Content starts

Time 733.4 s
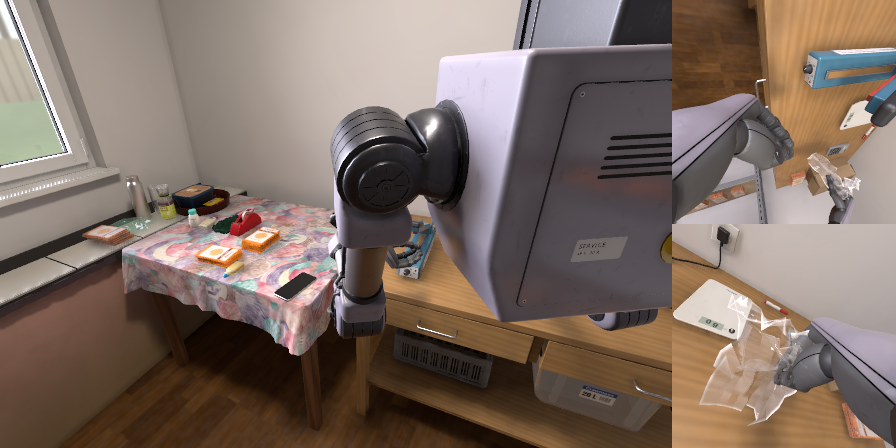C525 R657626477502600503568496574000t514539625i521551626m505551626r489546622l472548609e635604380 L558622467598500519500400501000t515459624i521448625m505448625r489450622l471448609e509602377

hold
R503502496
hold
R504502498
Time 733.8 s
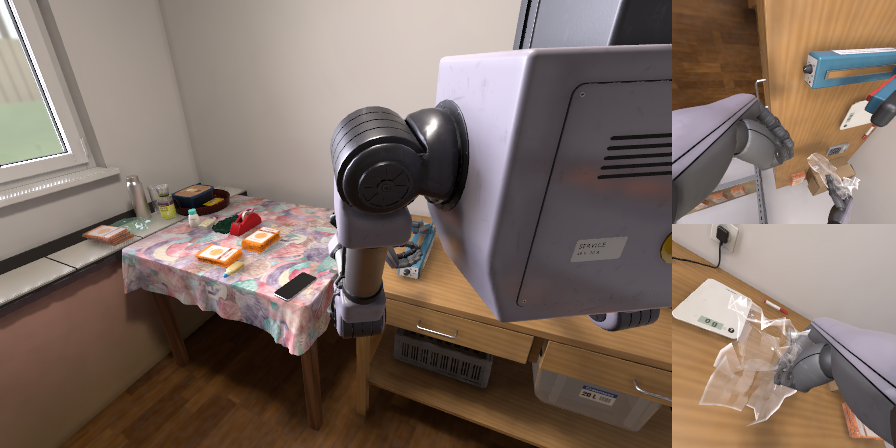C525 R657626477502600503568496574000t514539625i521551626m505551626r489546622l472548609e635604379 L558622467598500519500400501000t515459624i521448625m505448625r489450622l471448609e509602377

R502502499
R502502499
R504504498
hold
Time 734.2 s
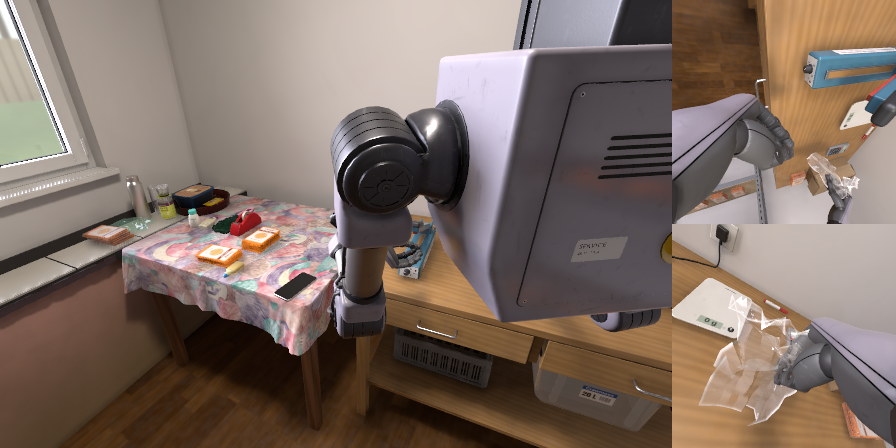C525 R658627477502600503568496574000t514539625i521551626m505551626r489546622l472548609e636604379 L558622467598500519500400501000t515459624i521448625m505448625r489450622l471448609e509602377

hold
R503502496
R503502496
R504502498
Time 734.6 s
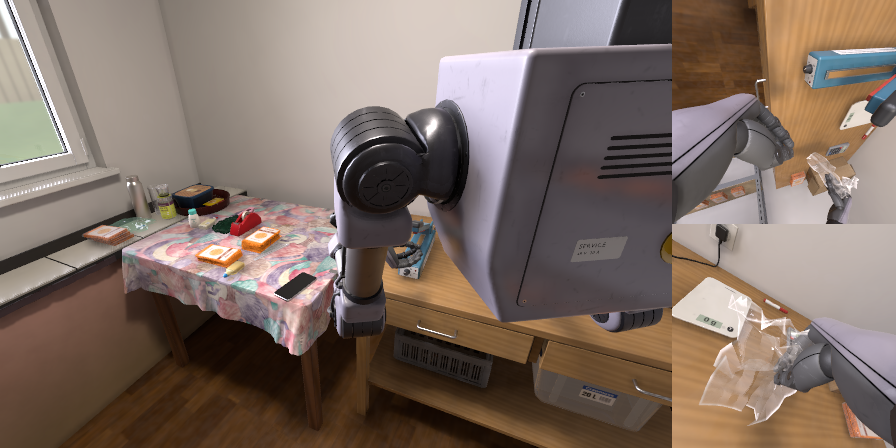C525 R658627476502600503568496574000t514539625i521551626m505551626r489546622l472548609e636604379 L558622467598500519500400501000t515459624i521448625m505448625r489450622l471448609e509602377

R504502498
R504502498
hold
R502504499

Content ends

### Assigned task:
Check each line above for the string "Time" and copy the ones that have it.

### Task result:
Time 733.4 s
Time 733.8 s
Time 734.2 s
Time 734.6 s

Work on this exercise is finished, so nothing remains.